I agree that its difficult to document how a sysadmin should trouble shoot the issue in hand. But this is a humble effort to do so and is based on the Master Class videos of Brendan Gregg, available in YouTube.
When you have an issue in hand, what is the first step you would take ?
How did you come to know about the issue ? Was it your customer or users that reported the issue to you verbally ? Or was it reported by your monitoring system ? Let me de-route here a bit. If the issue was not reported by your monitoring system, it is your responsibility to identify the root cause of the the issue and monitor it, so that you get alerted, before the user gets it next time.
If the issue was reported by the user, don’t take it for granted. You must understand the issue from a sysadmin point of view. For example, if a user claims that the server is down, don’t take it for granted and reboot the server. Try to understand why he thinks his server is down, most probably his website will be down, which require a web server restart or it could be even his database server. Before restarting the services please make sure that his public IP is not blocked in the server firewall.
You should duplicate the issue first and understand the root cause then, solve it. You may need temporary solutions or workarounds. But it is better not to settle for temporary and always go for permanent solution.
Duplication is successful. What’s next ?
You need the right tools with you to take this forward in order to troubleshoot the issue. Not just having the tools is enough, but where, when and how to use it is also important. In the above mentioned case, when the customer says the server is down, you were able to duplicate the issue and found that his website is not working while his email server is working. That’s when you need to know how the systems work.
You will have to use the dig/host/nslookup to see whether the website and the mail server are pointing to the same server. You should have a mental flowchart based on elimination.
If they are on the server, flow of your thoughts should be that are you able to ping and then ssh to the server. Now what if the ssh fails. If SSH fails, what is the error message. Is it “Connection refused” or “Connection reset by peer” or “Connection timed out”. Each of these error messages, should take you to different flow and finally you will be able to solve it.
What could be the reasons and how would I find it ?
Always check for the error logs. Almost all the services will have an option to enable the debug or error log level, ranging from errors to information type messages. Irrespective of whether it is an error with hardware or software, the errors are logged. All you have to do is to find the location where the errors are logged and demystifying the errors shown.

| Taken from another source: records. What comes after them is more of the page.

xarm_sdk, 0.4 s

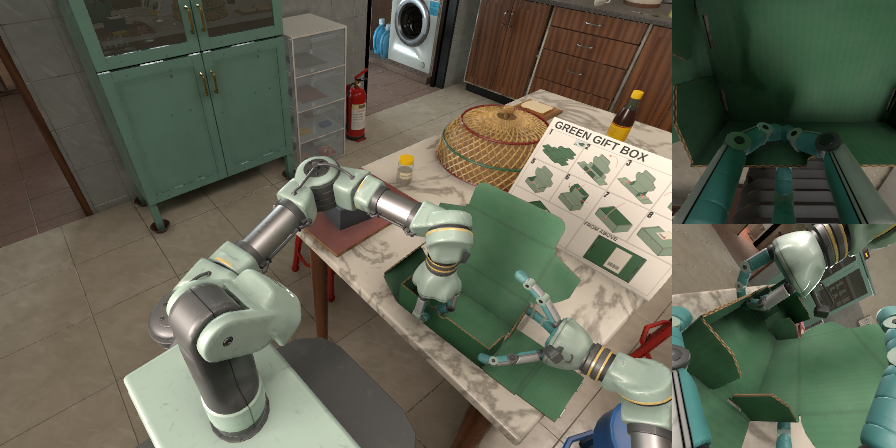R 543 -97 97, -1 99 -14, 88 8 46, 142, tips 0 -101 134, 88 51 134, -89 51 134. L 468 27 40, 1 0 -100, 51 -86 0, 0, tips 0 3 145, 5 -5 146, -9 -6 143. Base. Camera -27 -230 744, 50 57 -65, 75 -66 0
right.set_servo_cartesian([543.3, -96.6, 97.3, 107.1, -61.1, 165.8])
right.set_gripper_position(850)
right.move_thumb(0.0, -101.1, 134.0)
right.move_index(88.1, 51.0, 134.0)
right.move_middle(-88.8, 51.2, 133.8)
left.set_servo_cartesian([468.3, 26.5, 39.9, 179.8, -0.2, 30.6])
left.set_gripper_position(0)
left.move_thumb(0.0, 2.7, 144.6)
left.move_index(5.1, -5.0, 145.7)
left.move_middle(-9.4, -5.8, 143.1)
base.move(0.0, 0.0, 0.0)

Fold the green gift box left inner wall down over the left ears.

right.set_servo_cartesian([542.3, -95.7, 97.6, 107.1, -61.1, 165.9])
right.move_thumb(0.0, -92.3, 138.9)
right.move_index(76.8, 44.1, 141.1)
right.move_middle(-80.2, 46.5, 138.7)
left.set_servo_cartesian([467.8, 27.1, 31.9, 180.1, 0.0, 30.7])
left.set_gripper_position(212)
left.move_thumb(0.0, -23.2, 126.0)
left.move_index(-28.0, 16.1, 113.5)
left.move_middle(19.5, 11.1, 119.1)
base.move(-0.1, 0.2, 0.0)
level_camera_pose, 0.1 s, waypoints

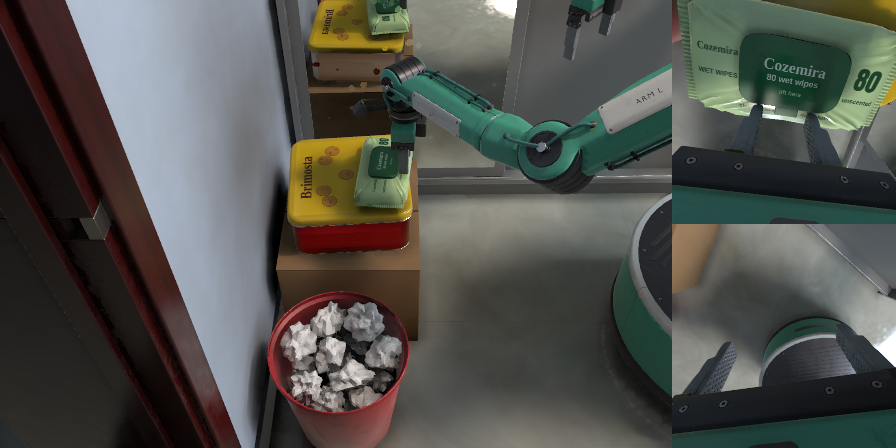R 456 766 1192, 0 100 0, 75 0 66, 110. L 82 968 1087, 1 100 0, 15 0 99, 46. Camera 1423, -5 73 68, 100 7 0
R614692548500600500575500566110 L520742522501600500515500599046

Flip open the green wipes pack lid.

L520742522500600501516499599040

Not just logging is enough, but the error reporting in those logs should be monitored on a regular basis. Unless there is monitoring, you will be waiting for the users to report the errors and that results in bad reputation.
I found the issue and solved it. What’s next ?
First and foremost you should convince or analyze yourself whether the solution you have proposed or put together is temporary or permanent. It should be a permanent fix and shouldn’t repeat. If you fear that it may happen again, the problem is not solved. Work towards a permanent solution which will make sure that the issue wont repeat and if it ever happens, you should be the first to know and solve it before the issue elevates itself to critical level.
Document the issue and the solution. You may have solved it now, but what if the issue repeats in another office network, say, after 3 years. You may have a vague memory that you have seen this issue somewhere, but would have forgotten by now on how you solved it. You will have to reinvent the wheel. That is why documentation is important so that you can come back any time and solve the issues faster.
This also mean that a good sysadmin will make sure that the issue doesn’t repeat on the same server and he will catch it before it happens. However not every sysadmin does, because a sysadmin by nature is a lazy one. But the genius yet lazy sysadmin does it. He documents everything, so that when he is not around, other sysadmins can solve it, and get things moving without disturbing his sleep.
A good sysadmin believes that “prevention is better than cure” and that “a stitch in time saves nine!”